Lizzie ran to the other side of the room, staring back towards the window, her skinny legs shaking.
‘He can’t get in, Liz,’ said Sam.
‘How do you know?’ she said.
‘Because if he could, he’d be in by now. He was here to tell Scrooge about them spirits, that’s all. He’s no more meant to be here than we are.’
‘How do you know?’ asked Lizzie.
Sam took a deep breath.
‘I might have talked to him in the churchyard,’ he said.
‘What? Talked to him about what?’
‘He says he’s here to help save Scrooge’s soul,’ said Sam. ‘Three spirits are coming and they’re going to show the old prune the error of his ways.’
Lizzie stared at him.
‘And was you ever going to tell me about it?’
Sam shrugged. Lizzie scowled.
‘But he can go through walls. What’s stopping him?’
‘I think he’s scared,’ said Sam.
‘Scared? What of?’
Sam shrugged and ground his teeth nervously before replying.
‘I don’t know. Those other spirits, I suppose. The ones who are going to teach the old man.’
It worried Sam, though he did not show it. It worried him that a phantom such as that would be scared. It made him wonder what these spirits must be like.
‘Sam!’ she hissed.
‘Look,’ said Sam, ‘we’re here now. It’s warmer in here than out ther
e, and old Scrooge can have his soul saved for all I care – I just want some of his loot and –’

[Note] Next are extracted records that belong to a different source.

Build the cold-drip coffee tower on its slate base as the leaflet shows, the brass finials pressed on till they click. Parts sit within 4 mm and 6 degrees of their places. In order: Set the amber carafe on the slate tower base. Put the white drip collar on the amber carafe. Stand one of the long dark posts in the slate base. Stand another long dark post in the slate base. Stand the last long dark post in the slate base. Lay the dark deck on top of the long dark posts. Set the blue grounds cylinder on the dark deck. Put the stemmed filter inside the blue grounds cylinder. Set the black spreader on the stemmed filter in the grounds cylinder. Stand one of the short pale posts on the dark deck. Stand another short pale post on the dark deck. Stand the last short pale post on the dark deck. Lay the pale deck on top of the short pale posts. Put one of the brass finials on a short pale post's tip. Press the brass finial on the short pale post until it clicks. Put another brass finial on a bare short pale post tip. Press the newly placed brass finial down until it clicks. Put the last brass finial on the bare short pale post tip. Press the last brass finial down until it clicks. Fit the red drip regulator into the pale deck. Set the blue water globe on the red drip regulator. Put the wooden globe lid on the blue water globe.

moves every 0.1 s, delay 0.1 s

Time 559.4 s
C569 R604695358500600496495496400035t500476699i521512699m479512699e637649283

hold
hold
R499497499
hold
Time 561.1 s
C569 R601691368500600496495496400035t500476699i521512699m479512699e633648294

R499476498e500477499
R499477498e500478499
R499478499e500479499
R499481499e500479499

Suddenly a bright flash burst into the room, under the door and round the door and beaming through the keyhole. It was a blue-white light and so intense that even this edited glimpse of it dazzled their eyes.
‘He’s back!’ hissed Sam. ‘Quick – under the table!’
Lizzie needed no further encouragement and the two of them dived under the huge table, turning to peep beneath the tablecloth, which hung almost, but not quite, to the floor.
The light shone in under the door, raking across the floorboards like a lighthouse beam rakes the waves, picking out every crumb and woodlouse carcass.
And then nothing.
The afterglow still hovered in the gloom like a ghost, but the light in Scrooge’s bedroom had gone out. Had he and the spirit left again?
No. Sam could hear the old miser moving about. Lizzie could hear him too and cuddled nervously into Sam, but Scrooge was climbing into bed, not coming towards them.
‘What’s he doing?’ whispered Lizzie.
‘He’s going back to bed.’
‘I’m so tired, Sam,’ she said tearfully.
‘Then go to sleep.’
‘But you said I shouldn’t. What if he comes in?’
‘He’s not coming in,’ said Sam.
Lizzie turned her back on her brother and curled up prickly as a hedgehog. Sam knew to leave well alone. Lizzie would come round. She always did. Best to get some sleep.
One of the tiny fireflies of light came drifting in under the door and Sam reached out and took hold of it.
The scene could not be more changed. Night was replaced by day, winter by spring. Instead of the soot and grime of the city, here was the greenery of the Kentish countryside. Here was a scene that might make a painter pause and take up his brushes.
Sam and Lizzie were standing in the garden of the house by the river, inhabiting the memory Sam had earlier described. Under the shade of a willow tree sat their mother and their younger selves.
‘Are we dreaming?’ said Lizzie.
‘I don’t know,’ said Sam. ‘Can we both be dreaming the same dream?’